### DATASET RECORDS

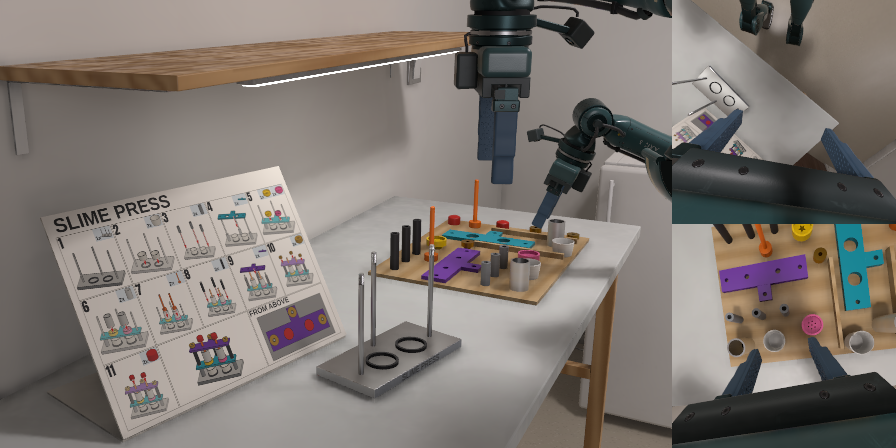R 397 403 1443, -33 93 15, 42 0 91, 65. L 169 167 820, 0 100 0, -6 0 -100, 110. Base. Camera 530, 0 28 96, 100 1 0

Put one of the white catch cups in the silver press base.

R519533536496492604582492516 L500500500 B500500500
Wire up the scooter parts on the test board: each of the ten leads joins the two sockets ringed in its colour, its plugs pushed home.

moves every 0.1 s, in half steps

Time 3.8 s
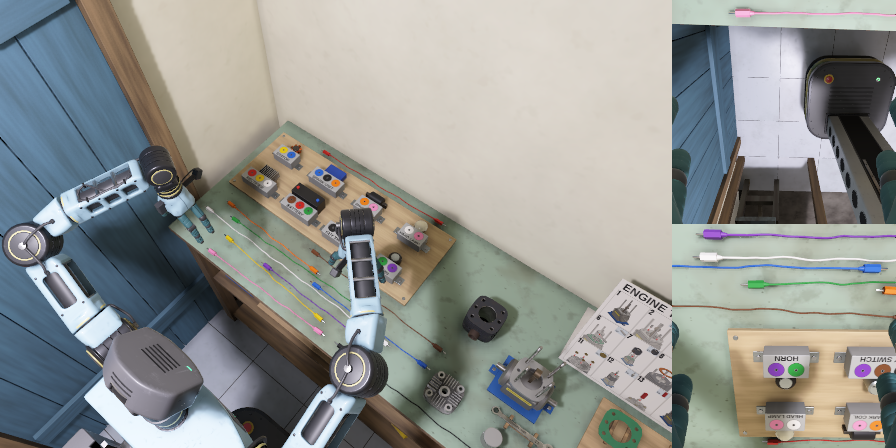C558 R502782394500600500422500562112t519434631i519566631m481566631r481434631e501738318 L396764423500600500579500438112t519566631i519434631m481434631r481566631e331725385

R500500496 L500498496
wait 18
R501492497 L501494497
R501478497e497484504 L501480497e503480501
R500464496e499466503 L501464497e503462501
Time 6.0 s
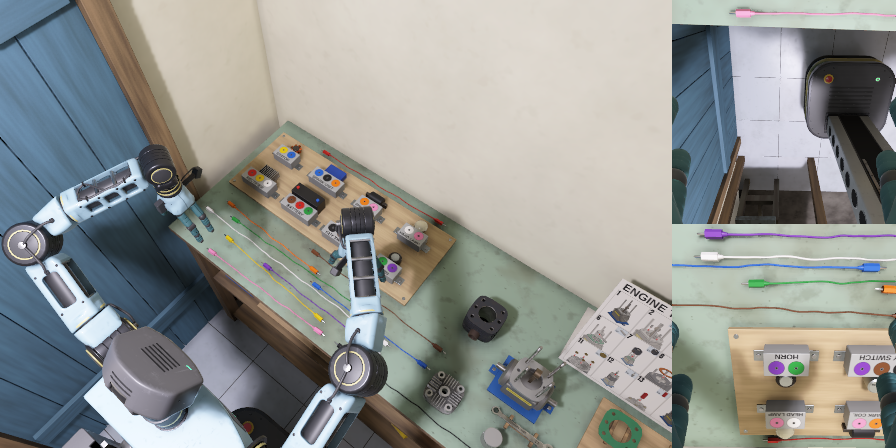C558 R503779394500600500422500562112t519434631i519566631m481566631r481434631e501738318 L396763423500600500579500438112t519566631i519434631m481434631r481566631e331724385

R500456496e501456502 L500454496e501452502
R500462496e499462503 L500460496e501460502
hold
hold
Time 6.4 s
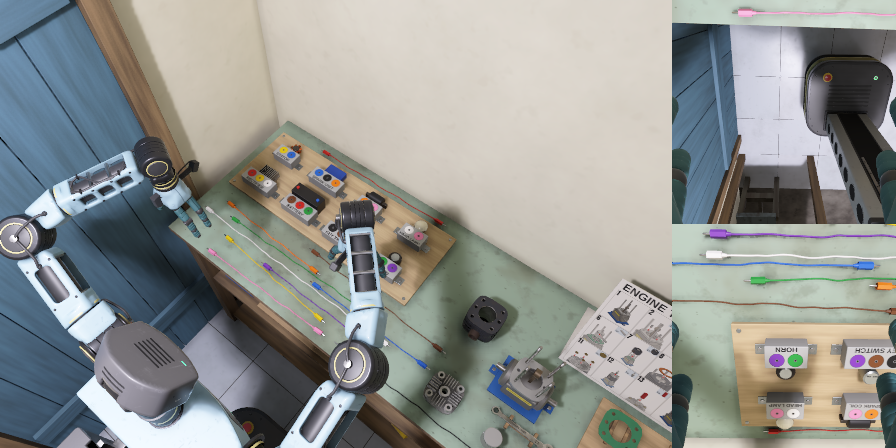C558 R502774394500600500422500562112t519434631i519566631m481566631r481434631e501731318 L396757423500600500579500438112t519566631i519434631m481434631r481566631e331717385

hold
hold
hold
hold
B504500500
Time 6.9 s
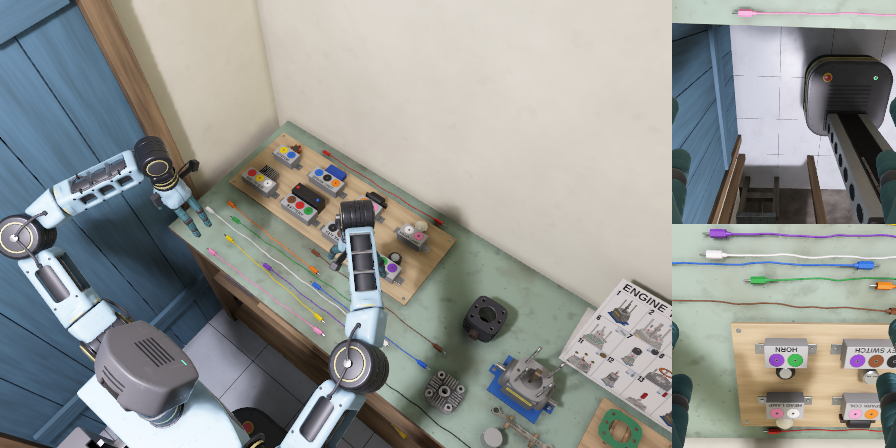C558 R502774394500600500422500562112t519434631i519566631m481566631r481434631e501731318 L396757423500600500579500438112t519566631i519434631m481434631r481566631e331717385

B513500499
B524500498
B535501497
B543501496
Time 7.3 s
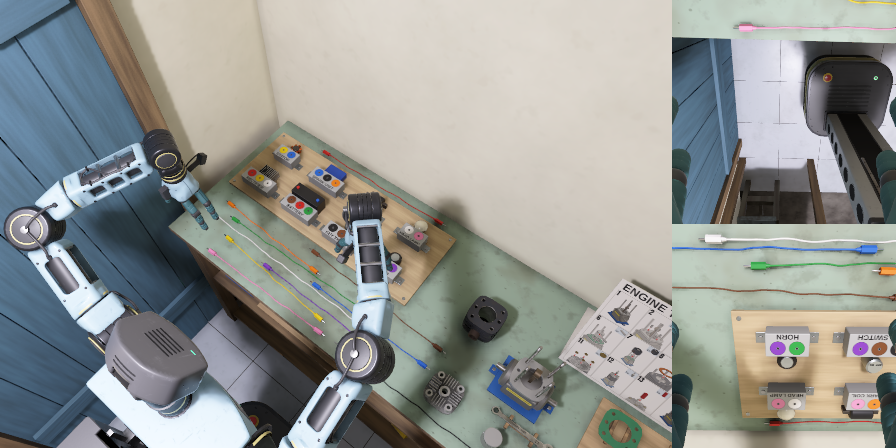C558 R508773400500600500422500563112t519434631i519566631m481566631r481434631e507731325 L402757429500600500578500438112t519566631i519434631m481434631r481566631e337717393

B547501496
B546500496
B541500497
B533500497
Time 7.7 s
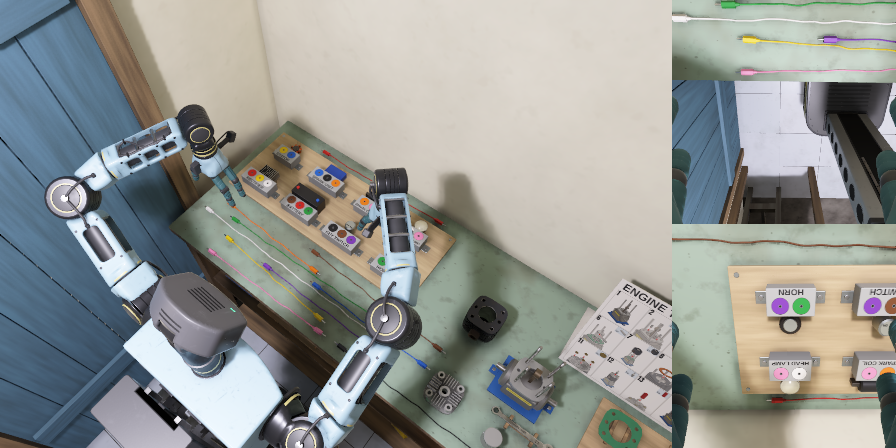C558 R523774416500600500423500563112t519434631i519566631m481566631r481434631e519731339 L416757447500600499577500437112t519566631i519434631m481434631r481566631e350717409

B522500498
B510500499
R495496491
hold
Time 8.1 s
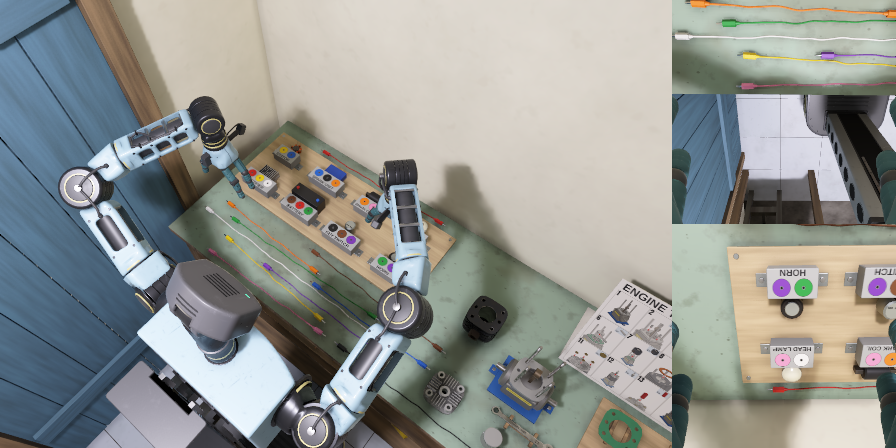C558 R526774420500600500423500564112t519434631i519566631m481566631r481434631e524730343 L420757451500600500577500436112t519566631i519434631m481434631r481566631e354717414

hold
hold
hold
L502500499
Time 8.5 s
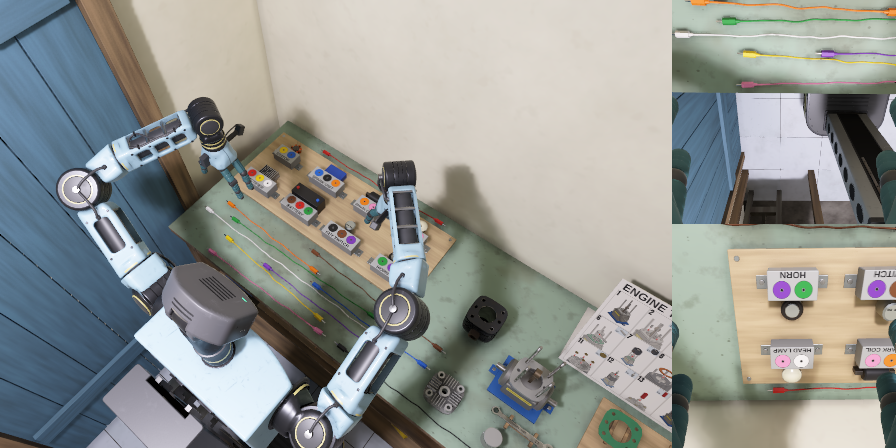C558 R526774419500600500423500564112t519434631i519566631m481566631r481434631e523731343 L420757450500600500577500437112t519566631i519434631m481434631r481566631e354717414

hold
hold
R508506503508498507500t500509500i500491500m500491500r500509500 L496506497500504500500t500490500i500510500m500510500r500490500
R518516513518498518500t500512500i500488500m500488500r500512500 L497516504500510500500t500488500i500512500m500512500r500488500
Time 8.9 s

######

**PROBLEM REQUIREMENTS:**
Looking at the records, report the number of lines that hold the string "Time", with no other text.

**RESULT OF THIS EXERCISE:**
9